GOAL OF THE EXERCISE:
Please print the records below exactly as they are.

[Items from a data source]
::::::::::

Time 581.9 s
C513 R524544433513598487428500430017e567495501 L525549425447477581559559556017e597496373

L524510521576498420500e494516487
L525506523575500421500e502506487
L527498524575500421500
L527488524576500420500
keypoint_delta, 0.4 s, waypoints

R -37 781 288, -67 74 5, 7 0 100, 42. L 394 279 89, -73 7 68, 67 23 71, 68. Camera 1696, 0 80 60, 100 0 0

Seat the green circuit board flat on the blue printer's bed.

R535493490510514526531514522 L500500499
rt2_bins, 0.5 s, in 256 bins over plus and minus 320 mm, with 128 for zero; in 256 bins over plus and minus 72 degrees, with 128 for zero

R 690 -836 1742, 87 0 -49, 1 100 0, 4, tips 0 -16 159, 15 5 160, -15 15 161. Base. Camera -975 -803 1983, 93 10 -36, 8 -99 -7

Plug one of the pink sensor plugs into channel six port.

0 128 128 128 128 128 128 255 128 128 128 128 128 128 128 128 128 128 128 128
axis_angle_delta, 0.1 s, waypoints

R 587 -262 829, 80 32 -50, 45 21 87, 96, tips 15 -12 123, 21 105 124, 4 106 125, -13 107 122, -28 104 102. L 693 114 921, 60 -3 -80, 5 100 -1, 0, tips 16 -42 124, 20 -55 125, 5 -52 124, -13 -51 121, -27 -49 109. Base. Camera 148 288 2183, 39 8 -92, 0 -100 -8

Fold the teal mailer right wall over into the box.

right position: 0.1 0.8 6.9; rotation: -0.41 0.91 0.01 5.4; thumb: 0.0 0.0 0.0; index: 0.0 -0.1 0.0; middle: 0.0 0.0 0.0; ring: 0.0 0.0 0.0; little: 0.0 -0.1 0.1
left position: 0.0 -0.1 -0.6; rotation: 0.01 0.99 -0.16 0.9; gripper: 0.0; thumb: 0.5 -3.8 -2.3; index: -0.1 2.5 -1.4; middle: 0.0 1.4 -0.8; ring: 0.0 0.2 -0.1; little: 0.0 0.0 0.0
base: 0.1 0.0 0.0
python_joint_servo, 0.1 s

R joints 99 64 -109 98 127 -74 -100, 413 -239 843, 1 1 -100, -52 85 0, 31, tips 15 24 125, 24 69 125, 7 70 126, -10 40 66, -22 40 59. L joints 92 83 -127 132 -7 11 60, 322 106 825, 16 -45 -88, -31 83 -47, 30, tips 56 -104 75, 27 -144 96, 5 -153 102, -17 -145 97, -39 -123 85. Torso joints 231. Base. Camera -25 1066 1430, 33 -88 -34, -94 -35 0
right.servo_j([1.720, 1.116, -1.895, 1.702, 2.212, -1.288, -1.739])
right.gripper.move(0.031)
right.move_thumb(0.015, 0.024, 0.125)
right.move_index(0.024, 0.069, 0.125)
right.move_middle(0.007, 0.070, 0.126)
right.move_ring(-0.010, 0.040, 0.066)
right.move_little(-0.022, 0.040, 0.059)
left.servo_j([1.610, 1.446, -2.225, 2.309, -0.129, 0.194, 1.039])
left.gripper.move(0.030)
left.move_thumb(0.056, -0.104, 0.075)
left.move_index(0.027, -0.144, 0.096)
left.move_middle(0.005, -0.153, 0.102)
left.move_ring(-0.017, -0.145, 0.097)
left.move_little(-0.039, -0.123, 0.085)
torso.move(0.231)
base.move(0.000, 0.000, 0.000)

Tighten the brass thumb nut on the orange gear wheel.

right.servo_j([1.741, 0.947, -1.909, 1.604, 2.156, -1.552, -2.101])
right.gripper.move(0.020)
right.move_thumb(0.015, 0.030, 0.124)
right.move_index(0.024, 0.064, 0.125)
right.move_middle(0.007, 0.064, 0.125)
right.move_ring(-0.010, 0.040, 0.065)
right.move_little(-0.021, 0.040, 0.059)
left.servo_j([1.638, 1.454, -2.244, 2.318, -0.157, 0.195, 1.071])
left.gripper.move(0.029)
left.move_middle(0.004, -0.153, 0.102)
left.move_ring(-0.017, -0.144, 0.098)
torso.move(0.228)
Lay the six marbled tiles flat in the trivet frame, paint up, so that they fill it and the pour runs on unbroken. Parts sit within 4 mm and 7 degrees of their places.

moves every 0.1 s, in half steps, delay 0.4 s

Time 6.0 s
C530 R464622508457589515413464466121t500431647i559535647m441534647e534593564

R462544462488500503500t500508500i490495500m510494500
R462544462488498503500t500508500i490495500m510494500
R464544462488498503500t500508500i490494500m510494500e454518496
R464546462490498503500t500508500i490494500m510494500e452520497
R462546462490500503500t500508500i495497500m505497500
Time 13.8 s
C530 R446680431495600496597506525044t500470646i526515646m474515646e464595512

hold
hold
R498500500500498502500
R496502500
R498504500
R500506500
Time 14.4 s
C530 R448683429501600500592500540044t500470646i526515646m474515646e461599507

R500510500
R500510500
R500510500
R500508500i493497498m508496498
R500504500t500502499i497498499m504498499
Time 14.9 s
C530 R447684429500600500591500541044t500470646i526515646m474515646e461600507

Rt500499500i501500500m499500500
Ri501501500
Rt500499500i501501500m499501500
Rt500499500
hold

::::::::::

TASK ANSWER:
Time 581.9 s
C513 R524544433513598487428500430017e567495501 L525549425447477581559559556017e597496373

L524510521576498420500e494516487
L525506523575500421500e502506487
L527498524575500421500
L527488524576500420500
keypoint_delta, 0.4 s, waypoints

R -37 781 288, -67 74 5, 7 0 100, 42. L 394 279 89, -73 7 68, 67 23 71, 68. Camera 1696, 0 80 60, 100 0 0

Seat the green circuit board flat on the blue printer's bed.

R535493490510514526531514522 L500500499
rt2_bins, 0.5 s, in 256 bins over plus and minus 320 mm, with 128 for zero; in 256 bins over plus and minus 72 degrees, with 128 for zero

R 690 -836 1742, 87 0 -49, 1 100 0, 4, tips 0 -16 159, 15 5 160, -15 15 161. Base. Camera -975 -803 1983, 93 10 -36, 8 -99 -7

Plug one of the pink sensor plugs into channel six port.

0 128 128 128 128 128 128 255 128 128 128 128 128 128 128 128 128 128 128 128
axis_angle_delta, 0.1 s, waypoints

R 587 -262 829, 80 32 -50, 45 21 87, 96, tips 15 -12 123, 21 105 124, 4 106 125, -13 107 122, -28 104 102. L 693 114 921, 60 -3 -80, 5 100 -1, 0, tips 16 -42 124, 20 -55 125, 5 -52 124, -13 -51 121, -27 -49 109. Base. Camera 148 288 2183, 39 8 -92, 0 -100 -8

Fold the teal mailer right wall over into the box.

right position: 0.1 0.8 6.9; rotation: -0.41 0.91 0.01 5.4; thumb: 0.0 0.0 0.0; index: 0.0 -0.1 0.0; middle: 0.0 0.0 0.0; ring: 0.0 0.0 0.0; little: 0.0 -0.1 0.1
left position: 0.0 -0.1 -0.6; rotation: 0.01 0.99 -0.16 0.9; gripper: 0.0; thumb: 0.5 -3.8 -2.3; index: -0.1 2.5 -1.4; middle: 0.0 1.4 -0.8; ring: 0.0 0.2 -0.1; little: 0.0 0.0 0.0
base: 0.1 0.0 0.0
python_joint_servo, 0.1 s

R joints 99 64 -109 98 127 -74 -100, 413 -239 843, 1 1 -100, -52 85 0, 31, tips 15 24 125, 24 69 125, 7 70 126, -10 40 66, -22 40 59. L joints 92 83 -127 132 -7 11 60, 322 106 825, 16 -45 -88, -31 83 -47, 30, tips 56 -104 75, 27 -144 96, 5 -153 102, -17 -145 97, -39 -123 85. Torso joints 231. Base. Camera -25 1066 1430, 33 -88 -34, -94 -35 0
right.servo_j([1.720, 1.116, -1.895, 1.702, 2.212, -1.288, -1.739])
right.gripper.move(0.031)
right.move_thumb(0.015, 0.024, 0.125)
right.move_index(0.024, 0.069, 0.125)
right.move_middle(0.007, 0.070, 0.126)
right.move_ring(-0.010, 0.040, 0.066)
right.move_little(-0.022, 0.040, 0.059)
left.servo_j([1.610, 1.446, -2.225, 2.309, -0.129, 0.194, 1.039])
left.gripper.move(0.030)
left.move_thumb(0.056, -0.104, 0.075)
left.move_index(0.027, -0.144, 0.096)
left.move_middle(0.005, -0.153, 0.102)
left.move_ring(-0.017, -0.145, 0.097)
left.move_little(-0.039, -0.123, 0.085)
torso.move(0.231)
base.move(0.000, 0.000, 0.000)

Tighten the brass thumb nut on the orange gear wheel.

right.servo_j([1.741, 0.947, -1.909, 1.604, 2.156, -1.552, -2.101])
right.gripper.move(0.020)
right.move_thumb(0.015, 0.030, 0.124)
right.move_index(0.024, 0.064, 0.125)
right.move_middle(0.007, 0.064, 0.125)
right.move_ring(-0.010, 0.040, 0.065)
right.move_little(-0.021, 0.040, 0.059)
left.servo_j([1.638, 1.454, -2.244, 2.318, -0.157, 0.195, 1.071])
left.gripper.move(0.029)
left.move_middle(0.004, -0.153, 0.102)
left.move_ring(-0.017, -0.144, 0.098)
torso.move(0.228)
Lay the six marbled tiles flat in the trivet frame, paint up, so that they fill it and the pour runs on unbroken. Parts sit within 4 mm and 7 degrees of their places.

moves every 0.1 s, in half steps, delay 0.4 s

Time 6.0 s
C530 R464622508457589515413464466121t500431647i559535647m441534647e534593564

R462544462488500503500t500508500i490495500m510494500
R462544462488498503500t500508500i490495500m510494500
R464544462488498503500t500508500i490494500m510494500e454518496
R464546462490498503500t500508500i490494500m510494500e452520497
R462546462490500503500t500508500i495497500m505497500
Time 13.8 s
C530 R446680431495600496597506525044t500470646i526515646m474515646e464595512

hold
hold
R498500500500498502500
R496502500
R498504500
R500506500
Time 14.4 s
C530 R448683429501600500592500540044t500470646i526515646m474515646e461599507

R500510500
R500510500
R500510500
R500508500i493497498m508496498
R500504500t500502499i497498499m504498499
Time 14.9 s
C530 R447684429500600500591500541044t500470646i526515646m474515646e461600507

Rt500499500i501500500m499500500
Ri501501500
Rt500499500i501501500m499501500
Rt500499500
hold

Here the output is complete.